ROBERT NOVAK BREAKS HIS SILENCE on Plame/Wilson:

For a year, Democrats have been belaboring President Bush about 16 words in his 2003 State of the Union address in which he reported Saddam Hussein’s attempt to buy uranium from Africa, based on official British information. Wilson has been lionized in liberal circles for allegedly contradicting this information on a CIA mission and then being punished as a truth-teller. Now, for Intelligence Committee Democrats, it is as though the Niger question and Joe Wilson have vanished from the earth.

Because a U.S. Justice Department special prosecutor is investigating whether any crime was committed when my column first identified Wilson’s wife, Valerie Plame, as a CIA employee, on advice of counsel I have not written on the subject since last October. However, I feel constrained to describe how the Intelligence Committee report treats the Niger-Wilson affair because it has received scant coverage except in The Washington Post, Knight-Ridder newspapers, briefly and belatedly in The New York Times and few other media outlets.

The unanimously approved report said, “interviews and documents provided to the Committee indicate that his wife, a CPD (CIA counterproliferation division) employee, suggested his name for the trip.” That’s what I reported, and what Wilson flatly denied and still does.

Plame sent out an internal CIA memo saying that “my husband has good relations with both the PM [prime minister] and the former Minister of Mines (not to mention lots of French contacts), both of whom could possibly shed light on this sort of activity.” A State Department analyst told the committee about an inter-agency meeting in 2002 that was “apparently convened by [Wilson’s] wife who had the idea to dispatch [him] to use his contacts to sort out the Iraq-Niger uranium issue.”

The unanimous Intelligence Committee found that the CIA report, based on Wilson’s mission, differed considerably from the former ambassador’s description to the committee of his findings. That report “did not refute the possibility that Iraq had approached Niger to purchase uranium.” As far as his statement to The Washington Post about “forged documents” involved in the alleged Iraqi attempt to buy uranium, Wilson told the committee he may have “misspoken.” In fact, the intelligence community agreed that “Iraq was attempting to procure uranium from Africa.”

Why isn’t this getting more attention? Wait, let me guess. . .

UPDATE: I should note that Ed Cone called me out rather rudely during a panel discussion at BloggerCon last year on the Plame story. It seemed obvious to him that the story was a clearcut tale of a noble and truthful civil servant being silenced by the Evil Bush Conspiracy, and that I was an idiot or a shill for suggesting otherwise. Ed, your apology will be cheerfully accepted.
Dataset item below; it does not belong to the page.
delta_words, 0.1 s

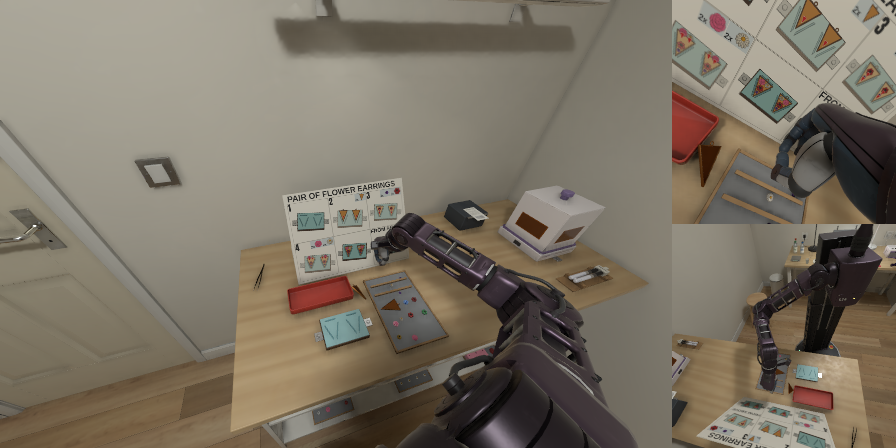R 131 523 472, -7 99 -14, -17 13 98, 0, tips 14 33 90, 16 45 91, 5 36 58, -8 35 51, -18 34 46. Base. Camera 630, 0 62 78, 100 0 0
ANOTHER UPDATE: Ed emails that he doesn’t remember it that way. My recollection seems quite clear to me, but it is nearly a year old. Anyway, he did apologize and I did cheerfully accept it. Quite a few people beat up on me for suggesting that the Plame story was a bit more complicated than the simplistic narrative being peddled at the time, but I don’t really expect apologies from them all. I do, however, plan to rub it in a bit more.

YET ANOTHER UPDATE: Ed emails back that he thinks it was Josh Marshall who guffawed at me, not him. He adds, very manfully:

My apology for being a clumsy moderator is sincere. I let that thread get away from me and saw it become a pissing match — and not even on the subject I was interested in. Your ability to remain civilized under battle conditions is something I respect and aspire to myself.

Well, sometimes I manage. He’s posted more here. If you’d like to see my earlier posts on the Plame matter, just enter “Plame” in the search window, or click here. This post is the one that seemed to get people upset, and that led to charges that I was ignoring the subject, strangely enough.

MORE: Reader Madhu Dahiya emails:

I was at the BloggerCon I session that you mention. I don’t remember what Ed Cone said to you but I do remember there was considerable scepticism on the panel towards your “let’s wait and see what pans out” attitude regarding the Wilson/Plame affair. And when you suggested that Novak be subpoened, the room practically erupted (it was not a popular suggestion). I think the majority of the criticism aimed at you was of the “why are you ignoring something that makes your guy look bad?” variety. Time and time again, the first version of a story is presented on blogs with righteous indignation by one side and a spirited defense on the other. And time after time, as the story develops, the original accusations and defenses look foolish. Just because blogs are a medium of extreme, uh, immediacy doesn’t mean that you have to run with every story. Take your time and keep your own counsel seems to be good advice when the blog world bubbles over. You were right to proceed with caution.

Well, I get fooled sometimes, too. But as The Daily Howler (no Bush shill, he) noted, the master narrative people were peddling on Wilson/Plame never made sense.